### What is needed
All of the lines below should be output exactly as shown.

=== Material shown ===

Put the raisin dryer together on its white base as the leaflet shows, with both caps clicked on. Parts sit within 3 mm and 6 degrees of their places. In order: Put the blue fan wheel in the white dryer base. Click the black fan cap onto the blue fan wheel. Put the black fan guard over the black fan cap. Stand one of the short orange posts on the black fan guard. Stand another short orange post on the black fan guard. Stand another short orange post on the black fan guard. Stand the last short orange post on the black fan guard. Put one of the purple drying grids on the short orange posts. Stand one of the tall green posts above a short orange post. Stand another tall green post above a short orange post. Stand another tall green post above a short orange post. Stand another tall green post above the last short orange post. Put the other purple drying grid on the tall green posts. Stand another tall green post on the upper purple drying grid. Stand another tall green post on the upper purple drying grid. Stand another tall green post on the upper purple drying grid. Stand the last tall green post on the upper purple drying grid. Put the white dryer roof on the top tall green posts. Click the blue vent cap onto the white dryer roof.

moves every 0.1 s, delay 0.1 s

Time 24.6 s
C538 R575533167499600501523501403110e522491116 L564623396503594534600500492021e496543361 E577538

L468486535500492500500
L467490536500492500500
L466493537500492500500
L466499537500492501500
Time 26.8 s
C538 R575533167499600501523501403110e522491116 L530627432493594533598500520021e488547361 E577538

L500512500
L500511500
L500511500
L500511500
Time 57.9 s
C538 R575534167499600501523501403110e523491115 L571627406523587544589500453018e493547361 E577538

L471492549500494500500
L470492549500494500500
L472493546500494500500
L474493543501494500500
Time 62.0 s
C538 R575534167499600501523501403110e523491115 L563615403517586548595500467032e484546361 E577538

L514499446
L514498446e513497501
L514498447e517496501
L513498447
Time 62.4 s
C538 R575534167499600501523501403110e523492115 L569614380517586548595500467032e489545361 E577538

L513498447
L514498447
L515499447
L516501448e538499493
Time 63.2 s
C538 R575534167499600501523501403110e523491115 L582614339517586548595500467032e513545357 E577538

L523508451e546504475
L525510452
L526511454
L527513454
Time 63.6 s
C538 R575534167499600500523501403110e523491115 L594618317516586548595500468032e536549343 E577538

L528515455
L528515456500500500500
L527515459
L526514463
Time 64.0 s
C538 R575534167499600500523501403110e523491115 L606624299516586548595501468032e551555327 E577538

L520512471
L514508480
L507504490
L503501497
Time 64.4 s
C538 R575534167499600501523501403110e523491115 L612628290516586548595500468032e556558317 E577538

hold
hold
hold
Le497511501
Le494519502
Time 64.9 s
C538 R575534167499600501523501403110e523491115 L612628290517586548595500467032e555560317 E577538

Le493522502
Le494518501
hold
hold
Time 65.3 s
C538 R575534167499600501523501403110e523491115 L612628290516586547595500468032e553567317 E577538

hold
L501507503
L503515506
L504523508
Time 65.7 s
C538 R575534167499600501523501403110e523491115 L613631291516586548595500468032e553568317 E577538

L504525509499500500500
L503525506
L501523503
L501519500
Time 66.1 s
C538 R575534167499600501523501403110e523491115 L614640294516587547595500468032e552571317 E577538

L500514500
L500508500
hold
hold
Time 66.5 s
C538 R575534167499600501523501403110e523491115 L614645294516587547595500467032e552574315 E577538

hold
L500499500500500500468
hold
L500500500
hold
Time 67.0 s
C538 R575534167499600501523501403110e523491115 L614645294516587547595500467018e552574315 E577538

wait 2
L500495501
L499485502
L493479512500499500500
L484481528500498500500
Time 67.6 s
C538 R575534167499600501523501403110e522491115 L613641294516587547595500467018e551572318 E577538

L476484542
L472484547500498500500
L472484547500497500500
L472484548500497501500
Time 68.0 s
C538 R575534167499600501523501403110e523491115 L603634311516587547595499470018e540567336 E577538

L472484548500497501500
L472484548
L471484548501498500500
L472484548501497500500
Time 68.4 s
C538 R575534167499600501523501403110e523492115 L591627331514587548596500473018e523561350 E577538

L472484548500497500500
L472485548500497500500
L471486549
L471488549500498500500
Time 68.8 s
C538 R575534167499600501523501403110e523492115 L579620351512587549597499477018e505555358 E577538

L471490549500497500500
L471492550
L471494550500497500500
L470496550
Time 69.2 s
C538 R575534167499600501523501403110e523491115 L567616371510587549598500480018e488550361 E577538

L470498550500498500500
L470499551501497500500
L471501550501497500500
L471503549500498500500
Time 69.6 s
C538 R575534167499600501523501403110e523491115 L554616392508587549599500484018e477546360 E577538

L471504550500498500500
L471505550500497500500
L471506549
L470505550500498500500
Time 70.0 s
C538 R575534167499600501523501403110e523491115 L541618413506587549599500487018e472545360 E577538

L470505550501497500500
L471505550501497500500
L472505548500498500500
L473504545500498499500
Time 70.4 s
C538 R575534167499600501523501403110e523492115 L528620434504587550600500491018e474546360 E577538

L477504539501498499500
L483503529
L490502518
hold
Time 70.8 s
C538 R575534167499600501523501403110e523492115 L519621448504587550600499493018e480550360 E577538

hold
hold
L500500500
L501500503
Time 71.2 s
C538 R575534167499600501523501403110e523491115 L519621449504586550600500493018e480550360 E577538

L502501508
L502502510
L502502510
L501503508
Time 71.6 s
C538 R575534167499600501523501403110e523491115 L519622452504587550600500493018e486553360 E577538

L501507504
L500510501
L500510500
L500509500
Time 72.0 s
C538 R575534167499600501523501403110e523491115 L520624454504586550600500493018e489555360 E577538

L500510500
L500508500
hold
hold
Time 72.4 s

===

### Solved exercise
Put the raisin dryer together on its white base as the leaflet shows, with both caps clicked on. Parts sit within 3 mm and 6 degrees of their places. In order: Put the blue fan wheel in the white dryer base. Click the black fan cap onto the blue fan wheel. Put the black fan guard over the black fan cap. Stand one of the short orange posts on the black fan guard. Stand another short orange post on the black fan guard. Stand another short orange post on the black fan guard. Stand the last short orange post on the black fan guard. Put one of the purple drying grids on the short orange posts. Stand one of the tall green posts above a short orange post. Stand another tall green post above a short orange post. Stand another tall green post above a short orange post. Stand another tall green post above the last short orange post. Put the other purple drying grid on the tall green posts. Stand another tall green post on the upper purple drying grid. Stand another tall green post on the upper purple drying grid. Stand another tall green post on the upper purple drying grid. Stand the last tall green post on the upper purple drying grid. Put the white dryer roof on the top tall green posts. Click the blue vent cap onto the white dryer roof.

moves every 0.1 s, delay 0.1 s

Time 24.6 s
C538 R575533167499600501523501403110e522491116 L564623396503594534600500492021e496543361 E577538

L468486535500492500500
L467490536500492500500
L466493537500492500500
L466499537500492501500
Time 26.8 s
C538 R575533167499600501523501403110e522491116 L530627432493594533598500520021e488547361 E577538

L500512500
L500511500
L500511500
L500511500
Time 57.9 s
C538 R575534167499600501523501403110e523491115 L571627406523587544589500453018e493547361 E577538

L471492549500494500500
L470492549500494500500
L472493546500494500500
L474493543501494500500
Time 62.0 s
C538 R575534167499600501523501403110e523491115 L563615403517586548595500467032e484546361 E577538

L514499446
L514498446e513497501
L514498447e517496501
L513498447
Time 62.4 s
C538 R575534167499600501523501403110e523492115 L569614380517586548595500467032e489545361 E577538

L513498447
L514498447
L515499447
L516501448e538499493
Time 63.2 s
C538 R575534167499600501523501403110e523491115 L582614339517586548595500467032e513545357 E577538

L523508451e546504475
L525510452
L526511454
L527513454
Time 63.6 s
C538 R575534167499600500523501403110e523491115 L594618317516586548595500468032e536549343 E577538

L528515455
L528515456500500500500
L527515459
L526514463
Time 64.0 s
C538 R575534167499600500523501403110e523491115 L606624299516586548595501468032e551555327 E577538

L520512471
L514508480
L507504490
L503501497
Time 64.4 s
C538 R575534167499600501523501403110e523491115 L612628290516586548595500468032e556558317 E577538

hold
hold
hold
Le497511501
Le494519502
Time 64.9 s
C538 R575534167499600501523501403110e523491115 L612628290517586548595500467032e555560317 E577538

Le493522502
Le494518501
hold
hold
Time 65.3 s
C538 R575534167499600501523501403110e523491115 L612628290516586547595500468032e553567317 E577538

hold
L501507503
L503515506
L504523508
Time 65.7 s
C538 R575534167499600501523501403110e523491115 L613631291516586548595500468032e553568317 E577538

L504525509499500500500
L503525506
L501523503
L501519500
Time 66.1 s
C538 R575534167499600501523501403110e523491115 L614640294516587547595500468032e552571317 E577538

L500514500
L500508500
hold
hold
Time 66.5 s
C538 R575534167499600501523501403110e523491115 L614645294516587547595500467032e552574315 E577538

hold
L500499500500500500468
hold
L500500500
hold
Time 67.0 s
C538 R575534167499600501523501403110e523491115 L614645294516587547595500467018e552574315 E577538

wait 2
L500495501
L499485502
L493479512500499500500
L484481528500498500500
Time 67.6 s
C538 R575534167499600501523501403110e522491115 L613641294516587547595500467018e551572318 E577538

L476484542
L472484547500498500500
L472484547500497500500
L472484548500497501500
Time 68.0 s
C538 R575534167499600501523501403110e523491115 L603634311516587547595499470018e540567336 E577538

L472484548500497501500
L472484548
L471484548501498500500
L472484548501497500500
Time 68.4 s
C538 R575534167499600501523501403110e523492115 L591627331514587548596500473018e523561350 E577538

L472484548500497500500
L472485548500497500500
L471486549
L471488549500498500500
Time 68.8 s
C538 R575534167499600501523501403110e523492115 L579620351512587549597499477018e505555358 E577538

L471490549500497500500
L471492550
L471494550500497500500
L470496550
Time 69.2 s
C538 R575534167499600501523501403110e523491115 L567616371510587549598500480018e488550361 E577538

L470498550500498500500
L470499551501497500500
L471501550501497500500
L471503549500498500500
Time 69.6 s
C538 R575534167499600501523501403110e523491115 L554616392508587549599500484018e477546360 E577538

L471504550500498500500
L471505550500497500500
L471506549
L470505550500498500500
Time 70.0 s
C538 R575534167499600501523501403110e523491115 L541618413506587549599500487018e472545360 E577538

L470505550501497500500
L471505550501497500500
L472505548500498500500
L473504545500498499500
Time 70.4 s
C538 R575534167499600501523501403110e523492115 L528620434504587550600500491018e474546360 E577538

L477504539501498499500
L483503529
L490502518
hold
Time 70.8 s
C538 R575534167499600501523501403110e523492115 L519621448504587550600499493018e480550360 E577538

hold
hold
L500500500
L501500503
Time 71.2 s
C538 R575534167499600501523501403110e523491115 L519621449504586550600500493018e480550360 E577538

L502501508
L502502510
L502502510
L501503508
Time 71.6 s
C538 R575534167499600501523501403110e523491115 L519622452504587550600500493018e486553360 E577538

L501507504
L500510501
L500510500
L500509500
Time 72.0 s
C538 R575534167499600501523501403110e523491115 L520624454504586550600500493018e489555360 E577538

L500510500
L500508500
hold
hold
Time 72.4 s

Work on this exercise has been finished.